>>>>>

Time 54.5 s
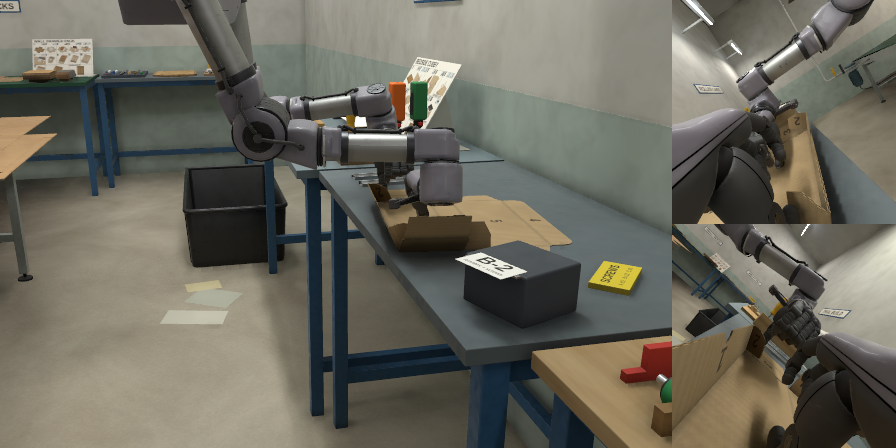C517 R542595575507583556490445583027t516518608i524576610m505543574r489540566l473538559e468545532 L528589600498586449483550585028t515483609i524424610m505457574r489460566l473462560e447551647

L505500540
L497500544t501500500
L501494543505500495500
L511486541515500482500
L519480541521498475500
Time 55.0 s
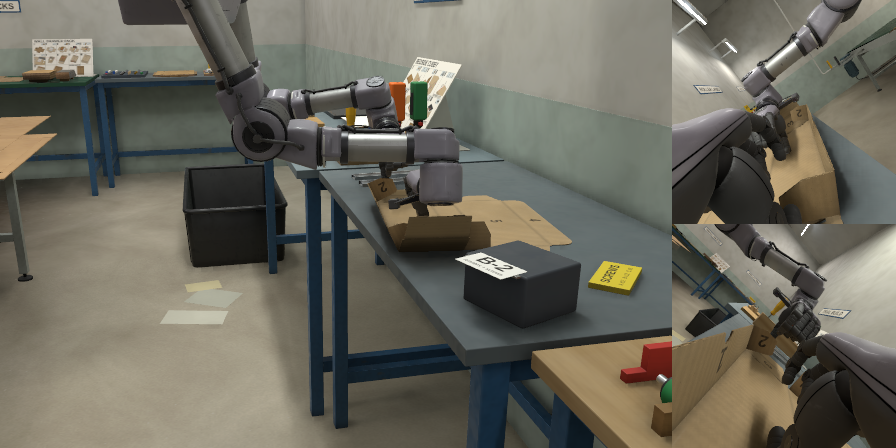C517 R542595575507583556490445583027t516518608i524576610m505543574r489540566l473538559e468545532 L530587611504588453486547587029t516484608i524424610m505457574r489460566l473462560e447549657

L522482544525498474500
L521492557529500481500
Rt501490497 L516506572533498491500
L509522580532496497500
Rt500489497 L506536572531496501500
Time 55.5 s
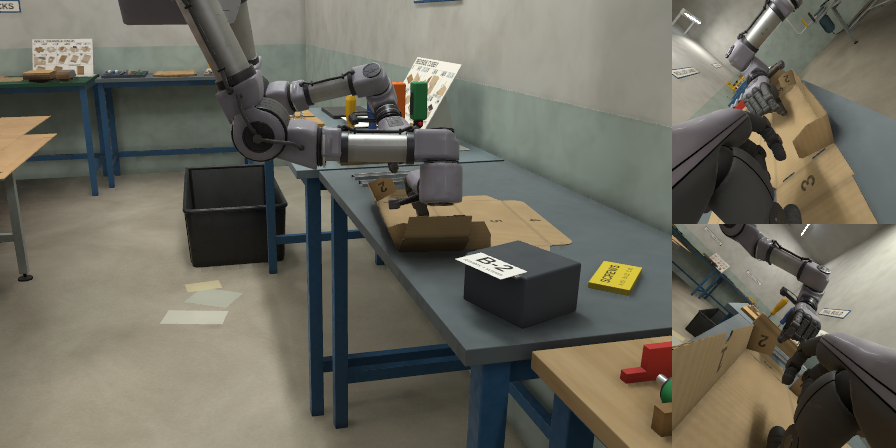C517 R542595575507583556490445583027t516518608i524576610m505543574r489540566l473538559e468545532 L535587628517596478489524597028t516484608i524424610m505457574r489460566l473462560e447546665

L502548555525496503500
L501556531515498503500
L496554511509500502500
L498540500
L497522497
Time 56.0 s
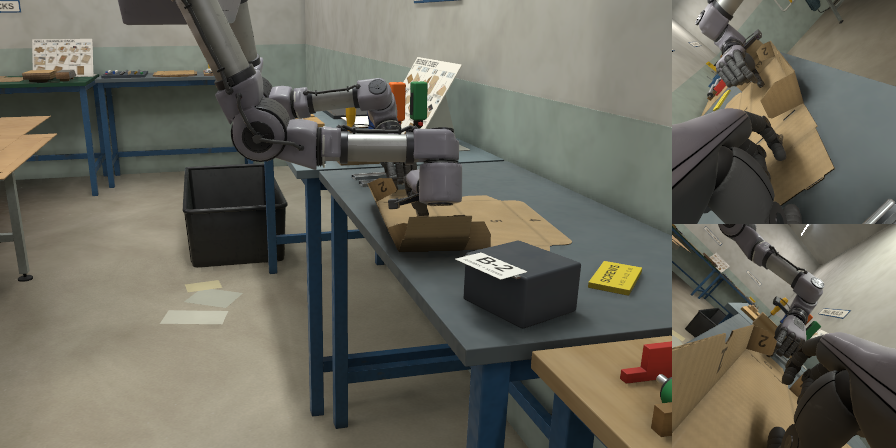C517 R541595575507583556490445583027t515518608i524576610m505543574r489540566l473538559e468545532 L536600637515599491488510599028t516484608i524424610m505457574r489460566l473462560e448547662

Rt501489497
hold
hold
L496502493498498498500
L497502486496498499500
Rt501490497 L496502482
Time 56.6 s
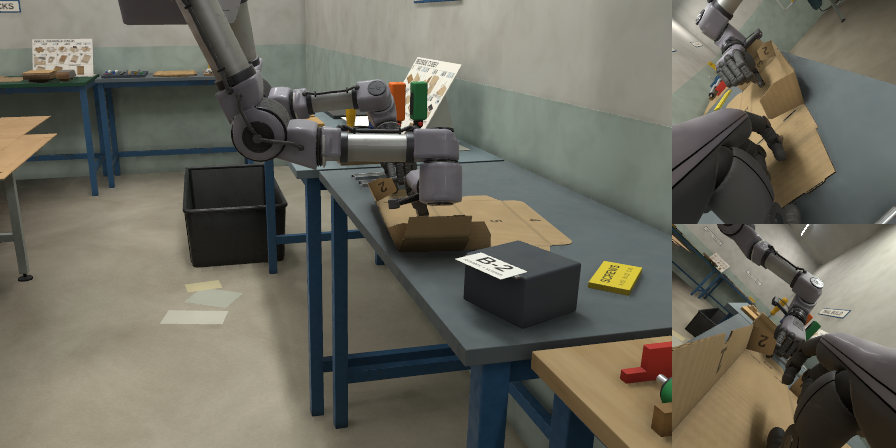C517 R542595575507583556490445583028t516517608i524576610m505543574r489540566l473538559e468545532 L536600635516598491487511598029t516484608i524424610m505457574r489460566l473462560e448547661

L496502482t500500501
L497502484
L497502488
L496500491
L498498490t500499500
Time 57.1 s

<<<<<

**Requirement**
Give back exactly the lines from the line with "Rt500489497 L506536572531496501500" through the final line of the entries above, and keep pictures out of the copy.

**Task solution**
Rt500489497 L506536572531496501500
Time 55.5 s
C517 R542595575507583556490445583027t516518608i524576610m505543574r489540566l473538559e468545532 L535587628517596478489524597028t516484608i524424610m505457574r489460566l473462560e447546665

L502548555525496503500
L501556531515498503500
L496554511509500502500
L498540500
L497522497
Time 56.0 s
C517 R541595575507583556490445583027t515518608i524576610m505543574r489540566l473538559e468545532 L536600637515599491488510599028t516484608i524424610m505457574r489460566l473462560e448547662

Rt501489497
hold
hold
L496502493498498498500
L497502486496498499500
Rt501490497 L496502482
Time 56.6 s
C517 R542595575507583556490445583028t516517608i524576610m505543574r489540566l473538559e468545532 L536600635516598491487511598029t516484608i524424610m505457574r489460566l473462560e448547661

L496502482t500500501
L497502484
L497502488
L496500491
L498498490t500499500
Time 57.1 s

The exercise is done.